New players in the private rental sector claim to make things better for renters. In reality, they benefit certain renters at the expense of others. What we really need are structural solutions.
One of the latest attempts to make money from renters comes from companies launching ‘rent-bidding’ apps. These apps turn the rental application process into an auction: ebay for the human right to shelter. But they have lofty claims arguing that they benefit renters and “increase transparency”.
Who benefits here? You could say that the successful bidders benefit, even if they end up having to pay more. The other beneficiaries are the owner, who gets more income, and the companies, who take a cut.
Of course, there are losers too: the renters who miss out. If not for the rent-bidding app, the single mum on minimum wage might have secured a home. Instead, she’ll have to spend another weekend on the hunt.
So it’s hardly true that a rent-bidding app benefits renters. At best, it benefits a renter, or a single group of renters. But if you see renters as a community with a common interest in affordable housing, renters are unequivocally worse off.
The same is true of systems that ask renters to hand over more information during the application process in order to improve their chances. These platforms encourage renters to sacrifice their privacy to help them make a successful application. TrustBond’s “TrustScore”, for example, asks you to link your social media accounts. If you apply for a property through Snug, you are generously given the option to pay a fee to run your name against a database to check that you haven’t previously appeared before a rental tribunal.
Again, this might benefit the individual renter who decides to trade off more dignity in a desperate search for housing. But renters on the whole are worse off: they end up with less privacy, and more costs. Even worse, if all renters eventually knuckle under and start complying with invasive self-disclosure requirements, then the individual benefit is largely gone. Now everyone is worse off.

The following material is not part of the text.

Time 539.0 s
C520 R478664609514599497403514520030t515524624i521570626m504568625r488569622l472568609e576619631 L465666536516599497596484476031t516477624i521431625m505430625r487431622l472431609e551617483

In “Evicted: Poverty and Profit in the AMerican City”, sociologist Matthew Desmond offers a harrowing account of the private rental market in Milwaukee. While the book focuses on evictions, it inevitably covers applications too, as every eviction results in a desperate flurry of home-hunting. “There are losers and winners,” he writes. “There are losers because there are winners.” [emphasis added] He goes on to quote Martin Luther King Jr.: “Every condition exists simply because someone profits by its existence.”
So these companies may well claim that there will be winners. But they fail to acknowledge that there will also be losers. As a community, renters are worse off. Landlords and third-party companies are advantaged. Individual renters: some win, some lose. Renters as a whole: losers.
These individual approaches that divide renters and make us compete against one another are a zero-sum game. Your gain is my loss. Instead we need structural responses that benefit all renters, that are wins for renters as a community.
For example:
- Minimum energy efficiency standards will ensure that all rental properties are cheaper and easier to keep at a healthy and liveable temperature. And because all properties have to meet a new standard, it’s not possible for landlords to charge a premium.
- More supply of housing will mean less intense competition between renters. It will mean more landlords having to compete on affordability or, if you can even imagine it, maintenance and upkeep. All renters benefit, because average rental costs are lower.
- Restrictions on unfair evictions mean all renters can be more confident in standing up for their rights. Renters would have greater security of tenure and would be more able to make a home and put down roots in their community.
So keep this in mind next time you hear a start-up promising to make things easier for renters. Is it landlords who end up with more of our money? Is it just some renters, a select few, who win at the expense of others? If so, it is just a mirage.
The problems we face as renters are collective, structural problems. The solutions we need don’t pit renter against renter. Instead, they involve all of us, working together, for stable, affordable, and liveable homes.